4 reasons Singapore’s first ‘retirement resort’ The Hillford sounds like a sham

When it was reported that the Jalan Jurong Kechil site ‘booked’ since 2008 would be turned into Singapore’s first retirement village, there was applause all round. 

For an aging society we can be a pretty pompous bunch (shopping over volunteering for elderly care, driving flashy cars we can’t be arsed to give old folks a ride in) so we figured providing affordable purpose-built apartments so the next generation of retirees can live independently was sending the right message. 

Until recently, when it was announced that The Hillford project scored by World Class Developers had sold out its 281 apartment units. Sounds like good news, except when you look into it a little bit, it smells like yet another gimmick in material world Singapore. 

Here’s why:

1. According to Today, the hundreds of people that turned up at the showroom on Jan. 17 and eventually bought up the lot, were made up of 20, 30 and 40-year-olds — hardly the age groups you’d expect to be jumping at the opportunity to score a retirement home. Don’t tell us we shouldn’t judge a book by its cover (we’re looking at you, “URA spokesperson”) and all that — Singaporeans may complain a lot, but we love working. And this recent HSBC survey says that even at 57, most of us only plan to semi-retire. Also, if you can afford to retire at 28, then you can afford to retire elsewhere, amirite?

2. In the same Today report, flight steward Darren Chua said he wanted to buy an apartment for his parents, but may rent it out instead. “‘The quantum is relatively low for the location,’ said Mr. Chua, noting the potentially high rental yields,” the report read. If this 26-year-old thinks this way and based on URA’s “non-prescriptive” rules about owning the property he can do what he wants with the place, then other 20, 30 and 40-year-olds are thinking this way. Which means folks living off their savings and whatever measly CPF they can withdraw will soon have to pay through the nose for a place in this supposed retirement resort. 

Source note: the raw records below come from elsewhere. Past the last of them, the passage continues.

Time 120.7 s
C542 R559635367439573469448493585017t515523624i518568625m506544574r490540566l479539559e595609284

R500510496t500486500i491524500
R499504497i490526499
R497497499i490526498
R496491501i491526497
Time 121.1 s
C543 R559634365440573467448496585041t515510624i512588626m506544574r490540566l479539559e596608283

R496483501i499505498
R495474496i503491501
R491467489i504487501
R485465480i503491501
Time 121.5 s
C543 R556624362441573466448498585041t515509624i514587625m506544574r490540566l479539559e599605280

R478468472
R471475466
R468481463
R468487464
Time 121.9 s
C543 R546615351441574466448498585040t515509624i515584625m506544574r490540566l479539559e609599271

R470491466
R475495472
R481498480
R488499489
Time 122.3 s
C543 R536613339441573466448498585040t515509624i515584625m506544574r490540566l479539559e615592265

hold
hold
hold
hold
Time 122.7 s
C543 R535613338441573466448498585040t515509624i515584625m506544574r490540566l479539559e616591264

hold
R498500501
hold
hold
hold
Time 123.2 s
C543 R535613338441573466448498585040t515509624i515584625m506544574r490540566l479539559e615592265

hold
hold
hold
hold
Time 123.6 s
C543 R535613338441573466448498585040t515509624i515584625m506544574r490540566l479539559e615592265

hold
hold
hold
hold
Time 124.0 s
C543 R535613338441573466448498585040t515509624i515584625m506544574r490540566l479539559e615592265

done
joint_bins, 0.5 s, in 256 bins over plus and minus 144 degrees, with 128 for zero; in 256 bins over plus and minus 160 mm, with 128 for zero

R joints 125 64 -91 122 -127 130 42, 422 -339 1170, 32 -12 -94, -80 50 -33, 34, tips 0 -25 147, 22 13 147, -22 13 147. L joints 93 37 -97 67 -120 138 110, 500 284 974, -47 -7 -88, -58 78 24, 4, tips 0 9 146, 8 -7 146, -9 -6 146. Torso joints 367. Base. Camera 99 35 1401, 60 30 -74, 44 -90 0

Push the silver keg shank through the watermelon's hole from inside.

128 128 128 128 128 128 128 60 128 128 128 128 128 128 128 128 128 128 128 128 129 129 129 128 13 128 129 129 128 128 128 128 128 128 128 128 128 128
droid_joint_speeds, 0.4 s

3. And when a 55-year-old person spoke up, pointing out specifically that elderly-friendly features such as grab bars in toilets were missing, the same URA spokesperson said explained no further than to say they’re adopting a “market-led approach to provide flexibility for the developer” i.e. leave the developer to their devices, and reminded prospective buyers to scrutinise the facilities and amenities provided “to see if they would meet their expectations and needs”. Sorry, what? So in simple terms this is just like any other condo development except it’s cheaper — fastest wallets first! — and makes us look like we actually care about retirement? Pfft.

4. Despite there being talk to curb the development and cashing in of shoebox apartments, the ‘anti-shoebox’ rule was lifted for The Hillford. Which, if you visualise it, looks like a welcome mat for potentially bad investments. Also, shoebox apartments are mentioned in Forbes’ notorious prediction about Singapore’s credit bubble situation.